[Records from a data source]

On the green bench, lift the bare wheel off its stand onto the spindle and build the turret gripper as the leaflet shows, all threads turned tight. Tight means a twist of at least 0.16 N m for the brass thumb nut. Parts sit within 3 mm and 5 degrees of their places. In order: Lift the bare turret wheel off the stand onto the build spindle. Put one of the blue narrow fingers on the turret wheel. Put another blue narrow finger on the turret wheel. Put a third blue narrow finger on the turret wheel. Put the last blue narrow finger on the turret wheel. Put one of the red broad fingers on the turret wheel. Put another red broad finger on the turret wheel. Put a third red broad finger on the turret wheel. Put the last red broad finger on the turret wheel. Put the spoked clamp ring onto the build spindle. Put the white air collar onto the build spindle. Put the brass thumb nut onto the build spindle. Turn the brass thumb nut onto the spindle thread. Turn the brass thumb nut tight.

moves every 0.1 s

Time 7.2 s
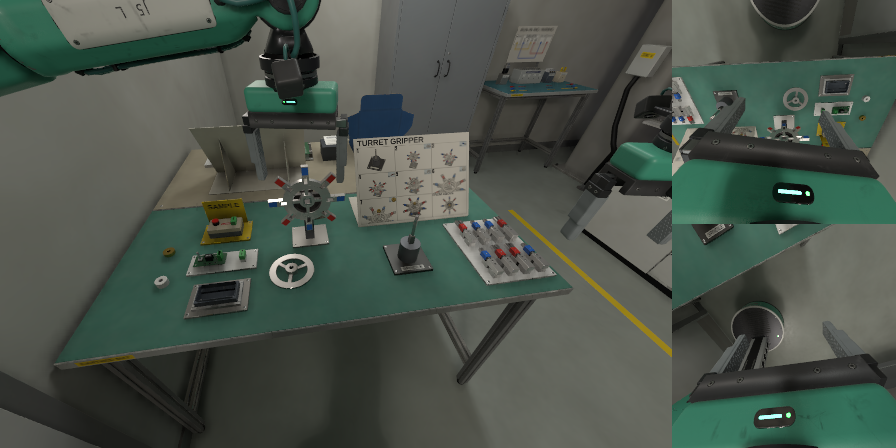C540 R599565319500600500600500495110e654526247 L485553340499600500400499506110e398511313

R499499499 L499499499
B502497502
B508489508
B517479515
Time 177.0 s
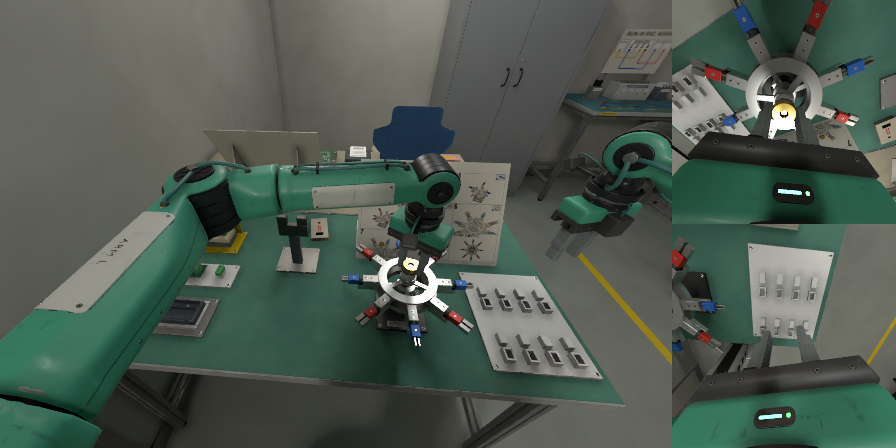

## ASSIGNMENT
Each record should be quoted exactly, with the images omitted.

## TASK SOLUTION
On the green bench, lift the bare wheel off its stand onto the spindle and build the turret gripper as the leaflet shows, all threads turned tight. Tight means a twist of at least 0.16 N m for the brass thumb nut. Parts sit within 3 mm and 5 degrees of their places. In order: Lift the bare turret wheel off the stand onto the build spindle. Put one of the blue narrow fingers on the turret wheel. Put another blue narrow finger on the turret wheel. Put a third blue narrow finger on the turret wheel. Put the last blue narrow finger on the turret wheel. Put one of the red broad fingers on the turret wheel. Put another red broad finger on the turret wheel. Put a third red broad finger on the turret wheel. Put the last red broad finger on the turret wheel. Put the spoked clamp ring onto the build spindle. Put the white air collar onto the build spindle. Put the brass thumb nut onto the build spindle. Turn the brass thumb nut onto the spindle thread. Turn the brass thumb nut tight.

moves every 0.1 s

Time 7.2 s
C540 R599565319500600500600500495110e654526247 L485553340499600500400499506110e398511313

R499499499 L499499499
B502497502
B508489508
B517479515
Time 177.0 s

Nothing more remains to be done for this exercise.